5. Convertible Notes (Continued)

        In the event the Company issues or sells equity securities prior to the Maturity Date with aggregate proceeds of not less than $7.0 million, the Convertible Notes plus all accrued interest automatically convert into either (i) the newly issued equity securities at 75% of the cash price per share paid by the investors in the new equity securities; or (ii) shares of Series C Preferred Stock at $1.15 per share. In accordance with ASC 815, the Company determined that this embedded mandatory conversion feature should be separately accounted for as a freestanding financial instrument as the conversion feature was a substantial contingent call option.

        In the event the Company issues or sells equity securities prior to the Maturity Date with aggregate proceeds less than $7.0 million, the Convertible Notes plus all accrued interest can be converted at the option of the holders into the newly issued equity securities at 75% of the cash price per share paid by the investors in the new equity securities. In accordance with ASC 815, the Company determined that this embedded conversion feature should be separately accounted for as a freestanding financial instrument as the conversion feature was a substantial contingent call option.

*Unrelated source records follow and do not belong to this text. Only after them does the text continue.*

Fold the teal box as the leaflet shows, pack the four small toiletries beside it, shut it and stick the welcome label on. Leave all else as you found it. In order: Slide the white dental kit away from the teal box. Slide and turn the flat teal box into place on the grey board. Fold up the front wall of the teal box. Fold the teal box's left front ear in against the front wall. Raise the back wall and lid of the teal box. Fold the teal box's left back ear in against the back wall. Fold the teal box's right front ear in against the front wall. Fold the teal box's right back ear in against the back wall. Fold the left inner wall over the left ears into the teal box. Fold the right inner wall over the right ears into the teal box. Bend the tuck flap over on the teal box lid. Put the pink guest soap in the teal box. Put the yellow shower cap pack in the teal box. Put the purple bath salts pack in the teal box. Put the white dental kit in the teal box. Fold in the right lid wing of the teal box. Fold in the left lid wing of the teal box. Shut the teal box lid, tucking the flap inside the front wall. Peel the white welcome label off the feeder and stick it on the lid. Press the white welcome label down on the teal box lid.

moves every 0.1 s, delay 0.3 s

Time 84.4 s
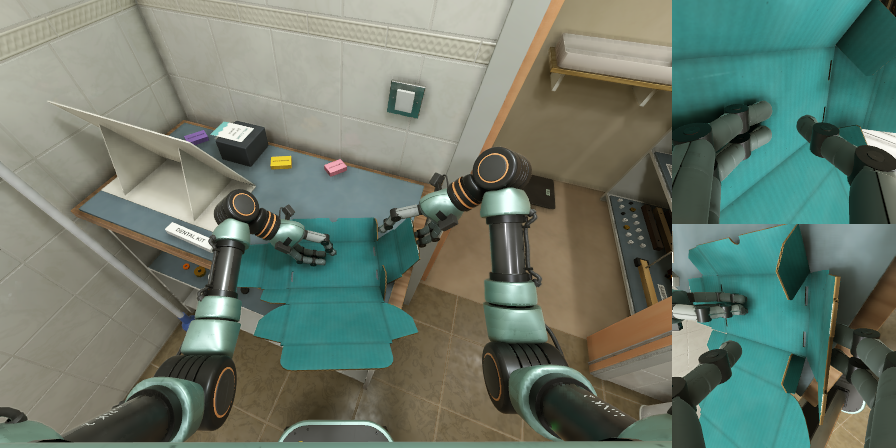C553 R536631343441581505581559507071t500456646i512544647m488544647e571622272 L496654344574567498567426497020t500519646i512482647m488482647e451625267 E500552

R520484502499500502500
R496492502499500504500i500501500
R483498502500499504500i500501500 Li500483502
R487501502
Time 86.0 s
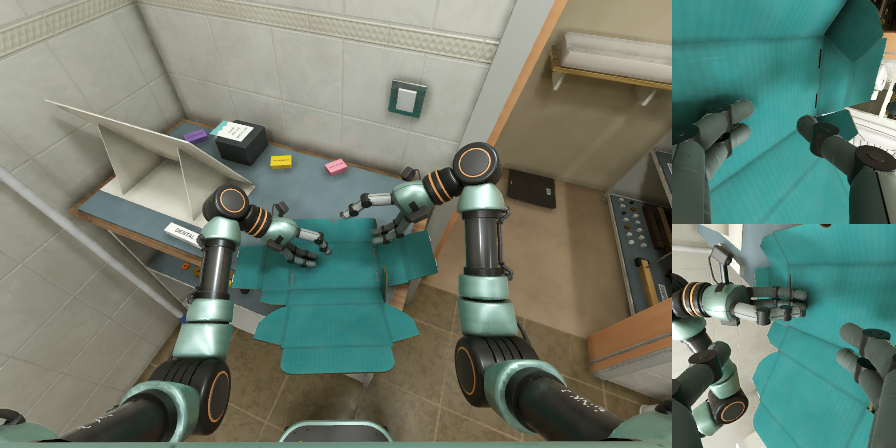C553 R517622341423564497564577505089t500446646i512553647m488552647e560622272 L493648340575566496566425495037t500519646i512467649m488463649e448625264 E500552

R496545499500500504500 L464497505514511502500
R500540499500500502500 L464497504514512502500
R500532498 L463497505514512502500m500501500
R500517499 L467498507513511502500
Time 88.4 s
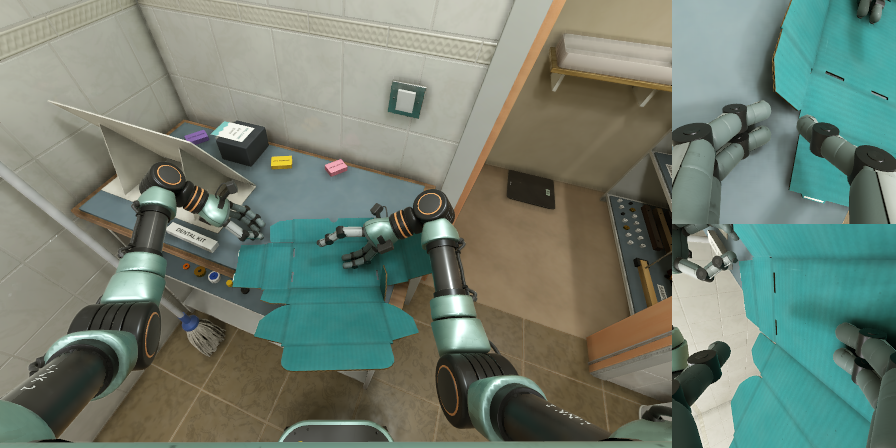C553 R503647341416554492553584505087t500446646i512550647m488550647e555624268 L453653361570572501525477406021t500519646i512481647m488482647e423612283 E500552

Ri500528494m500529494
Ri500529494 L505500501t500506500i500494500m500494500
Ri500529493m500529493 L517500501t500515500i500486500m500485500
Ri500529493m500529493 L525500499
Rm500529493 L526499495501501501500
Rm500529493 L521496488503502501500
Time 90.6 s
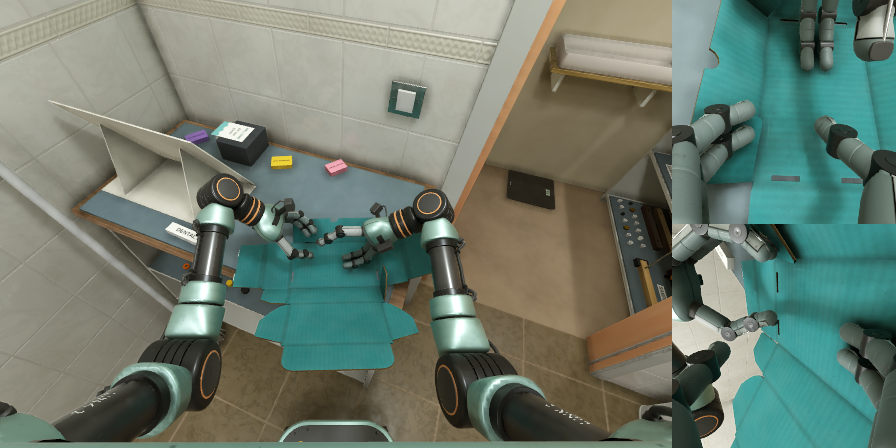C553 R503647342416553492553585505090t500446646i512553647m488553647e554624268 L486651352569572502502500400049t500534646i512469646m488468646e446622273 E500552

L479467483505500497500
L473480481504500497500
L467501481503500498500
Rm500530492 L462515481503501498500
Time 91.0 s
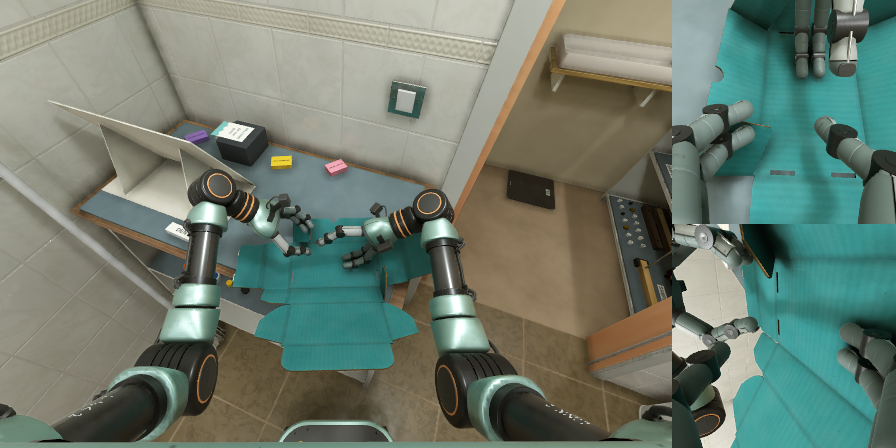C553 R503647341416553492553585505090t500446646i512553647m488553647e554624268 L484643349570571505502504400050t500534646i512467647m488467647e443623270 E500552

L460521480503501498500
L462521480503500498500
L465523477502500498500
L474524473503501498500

        In the event of a change in control of the Company prior to the Maturity Date, the Company has the option to prepay the Convertible Notes at 1.5 times principal, plus accrued interest. In accordance with ASC 815, the Company determined that this embedded redemption feature should be separately accounted for as a free-standing financial instrument as the conversion feature was a substantial contingent call option.

        The Convertible Notes include a call feature, at the issuer's option, whereby the Convertible Notes may be prepaid at 1.5 times principal, plus accrued interest. In accordance with ASC 815, the Company determined that this embedded redemption feature should be separately accounted for as a free-standing financial instrument.

        The Convertible Notes include a put feature, at the option of the holders, whereby upon a breach of the Note Agreement, repayment of the Convertible Notes can be accelerated at 1.5 times principal, plus accrued interest. In accordance with ASC 815, the Company determined that this embedded redemption feature should be separately accounted for as a free-standing financial instrument. The Convertible Notes also include an additional put feature, at the option of the holders, whereby upon an event of default, the repayment of the Convertible Notes can be accelerated in the amount of the outstanding principal, plus accrued interest. In accordance with ASC 815, the Company determined that this embedded redemption feature does not require separate accounting as a free-standing financial instrument.

        The embedded features requiring separate accounting were combined and valued upon issuance using a single income valuation approach. The Company estimated the fair value of the combined embedded derivative identified above using a "with and without" income valuation approach. Under this approach, the Company estimated the present value of the fixed interest rate debt based on the fair value of similar debt instruments excluding the embedded features. This amount was then compared to the fair value of the debt instrument including the embedded features using a probability weighted approach by assigning each embedded derivative feature a probability of occurrence, with consideration provided for the settlement amount including conversion discounts, prepayment penalties, the expected life of the liability and the applicable discount rate.